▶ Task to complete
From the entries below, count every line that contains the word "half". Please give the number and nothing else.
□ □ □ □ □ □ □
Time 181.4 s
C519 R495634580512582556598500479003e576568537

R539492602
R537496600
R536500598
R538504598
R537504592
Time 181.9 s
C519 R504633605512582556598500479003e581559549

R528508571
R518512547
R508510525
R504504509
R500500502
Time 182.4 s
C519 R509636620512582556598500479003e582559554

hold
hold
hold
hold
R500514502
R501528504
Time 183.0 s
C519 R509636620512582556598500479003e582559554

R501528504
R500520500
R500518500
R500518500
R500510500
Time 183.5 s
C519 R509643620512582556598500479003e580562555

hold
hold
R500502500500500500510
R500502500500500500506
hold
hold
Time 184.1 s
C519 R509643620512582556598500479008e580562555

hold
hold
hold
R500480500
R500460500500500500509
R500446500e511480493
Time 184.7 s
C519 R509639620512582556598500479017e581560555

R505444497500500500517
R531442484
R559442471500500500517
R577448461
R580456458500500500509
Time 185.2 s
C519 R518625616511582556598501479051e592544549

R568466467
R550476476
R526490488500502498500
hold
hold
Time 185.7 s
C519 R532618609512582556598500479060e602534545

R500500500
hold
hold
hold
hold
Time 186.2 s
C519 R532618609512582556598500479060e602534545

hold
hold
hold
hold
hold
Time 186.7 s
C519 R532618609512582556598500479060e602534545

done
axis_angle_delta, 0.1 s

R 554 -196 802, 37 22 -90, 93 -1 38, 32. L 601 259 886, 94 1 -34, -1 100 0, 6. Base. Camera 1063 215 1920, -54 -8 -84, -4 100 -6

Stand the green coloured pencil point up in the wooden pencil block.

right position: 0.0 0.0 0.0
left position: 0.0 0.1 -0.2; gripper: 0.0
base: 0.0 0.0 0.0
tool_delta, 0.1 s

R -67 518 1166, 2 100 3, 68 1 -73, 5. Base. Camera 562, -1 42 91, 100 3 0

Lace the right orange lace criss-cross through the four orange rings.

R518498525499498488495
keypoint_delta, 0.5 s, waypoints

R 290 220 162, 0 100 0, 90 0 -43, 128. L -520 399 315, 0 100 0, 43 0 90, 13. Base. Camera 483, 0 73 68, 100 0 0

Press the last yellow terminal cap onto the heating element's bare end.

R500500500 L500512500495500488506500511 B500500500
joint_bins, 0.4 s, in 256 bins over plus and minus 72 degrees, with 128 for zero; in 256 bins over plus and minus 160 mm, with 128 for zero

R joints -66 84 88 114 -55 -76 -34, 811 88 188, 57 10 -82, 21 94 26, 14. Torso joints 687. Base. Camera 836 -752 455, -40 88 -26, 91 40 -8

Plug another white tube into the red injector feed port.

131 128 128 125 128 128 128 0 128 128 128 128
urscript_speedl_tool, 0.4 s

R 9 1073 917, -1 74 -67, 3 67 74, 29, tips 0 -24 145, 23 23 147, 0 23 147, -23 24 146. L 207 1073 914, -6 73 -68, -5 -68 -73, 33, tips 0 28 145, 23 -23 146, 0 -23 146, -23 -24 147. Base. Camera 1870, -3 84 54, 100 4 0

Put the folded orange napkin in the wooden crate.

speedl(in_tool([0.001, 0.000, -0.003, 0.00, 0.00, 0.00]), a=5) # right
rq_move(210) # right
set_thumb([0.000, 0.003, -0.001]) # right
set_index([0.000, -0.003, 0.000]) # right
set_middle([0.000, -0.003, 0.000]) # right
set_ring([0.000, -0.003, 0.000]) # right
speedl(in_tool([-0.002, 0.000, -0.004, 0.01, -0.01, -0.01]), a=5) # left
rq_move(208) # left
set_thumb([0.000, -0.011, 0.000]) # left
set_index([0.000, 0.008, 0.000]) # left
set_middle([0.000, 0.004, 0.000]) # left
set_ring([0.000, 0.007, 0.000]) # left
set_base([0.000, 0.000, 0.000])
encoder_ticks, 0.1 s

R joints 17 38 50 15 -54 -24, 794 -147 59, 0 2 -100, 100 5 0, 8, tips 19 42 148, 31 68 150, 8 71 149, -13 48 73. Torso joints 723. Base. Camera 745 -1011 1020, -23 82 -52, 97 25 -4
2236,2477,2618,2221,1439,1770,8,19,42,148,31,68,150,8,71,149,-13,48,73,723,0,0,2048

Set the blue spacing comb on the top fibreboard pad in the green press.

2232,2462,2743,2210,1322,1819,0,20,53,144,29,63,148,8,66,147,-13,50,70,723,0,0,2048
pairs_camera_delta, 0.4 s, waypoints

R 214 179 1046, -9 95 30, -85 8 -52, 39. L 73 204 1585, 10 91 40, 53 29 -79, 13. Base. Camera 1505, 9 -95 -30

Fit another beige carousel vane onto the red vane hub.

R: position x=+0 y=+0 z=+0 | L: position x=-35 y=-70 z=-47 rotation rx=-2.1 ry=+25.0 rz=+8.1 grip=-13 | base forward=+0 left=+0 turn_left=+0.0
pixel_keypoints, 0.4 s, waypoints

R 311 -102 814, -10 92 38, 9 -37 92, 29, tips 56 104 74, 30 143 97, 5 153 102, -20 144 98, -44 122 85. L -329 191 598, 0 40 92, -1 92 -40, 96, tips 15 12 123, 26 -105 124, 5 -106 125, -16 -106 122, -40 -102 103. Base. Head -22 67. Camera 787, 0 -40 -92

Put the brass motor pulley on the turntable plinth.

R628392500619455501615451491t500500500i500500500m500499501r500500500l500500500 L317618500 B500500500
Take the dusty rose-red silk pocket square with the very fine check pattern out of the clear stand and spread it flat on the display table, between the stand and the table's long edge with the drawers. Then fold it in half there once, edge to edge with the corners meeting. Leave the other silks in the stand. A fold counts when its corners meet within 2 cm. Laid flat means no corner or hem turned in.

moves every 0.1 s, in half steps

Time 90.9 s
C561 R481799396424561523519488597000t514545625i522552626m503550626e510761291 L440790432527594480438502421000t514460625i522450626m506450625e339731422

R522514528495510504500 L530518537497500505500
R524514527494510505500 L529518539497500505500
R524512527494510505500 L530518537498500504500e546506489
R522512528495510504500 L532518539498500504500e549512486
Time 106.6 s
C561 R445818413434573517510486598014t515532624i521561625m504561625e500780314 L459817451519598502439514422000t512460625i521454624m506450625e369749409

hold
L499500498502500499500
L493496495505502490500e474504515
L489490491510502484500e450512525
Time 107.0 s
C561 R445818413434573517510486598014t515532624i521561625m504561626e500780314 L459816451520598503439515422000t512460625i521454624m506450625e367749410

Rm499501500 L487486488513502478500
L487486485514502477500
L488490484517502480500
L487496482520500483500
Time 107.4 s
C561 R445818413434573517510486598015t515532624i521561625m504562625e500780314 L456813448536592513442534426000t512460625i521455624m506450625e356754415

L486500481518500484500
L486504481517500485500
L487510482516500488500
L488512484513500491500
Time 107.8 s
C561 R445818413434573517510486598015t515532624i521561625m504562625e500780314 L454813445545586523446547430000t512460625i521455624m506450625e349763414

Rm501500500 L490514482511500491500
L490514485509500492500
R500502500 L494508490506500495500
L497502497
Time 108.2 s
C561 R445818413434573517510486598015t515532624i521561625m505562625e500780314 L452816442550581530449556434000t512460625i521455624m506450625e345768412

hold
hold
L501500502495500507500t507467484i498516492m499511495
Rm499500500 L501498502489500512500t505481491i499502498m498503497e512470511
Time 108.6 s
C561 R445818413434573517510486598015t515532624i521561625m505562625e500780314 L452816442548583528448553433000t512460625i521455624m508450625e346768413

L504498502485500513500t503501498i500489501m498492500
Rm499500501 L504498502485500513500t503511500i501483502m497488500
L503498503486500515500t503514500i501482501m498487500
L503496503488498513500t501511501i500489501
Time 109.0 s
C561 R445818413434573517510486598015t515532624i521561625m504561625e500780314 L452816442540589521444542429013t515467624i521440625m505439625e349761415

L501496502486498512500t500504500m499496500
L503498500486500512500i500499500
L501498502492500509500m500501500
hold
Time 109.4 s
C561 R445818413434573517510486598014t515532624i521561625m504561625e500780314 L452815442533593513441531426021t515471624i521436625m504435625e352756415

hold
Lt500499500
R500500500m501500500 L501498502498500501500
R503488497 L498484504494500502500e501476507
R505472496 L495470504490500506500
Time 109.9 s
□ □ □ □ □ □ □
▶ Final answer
2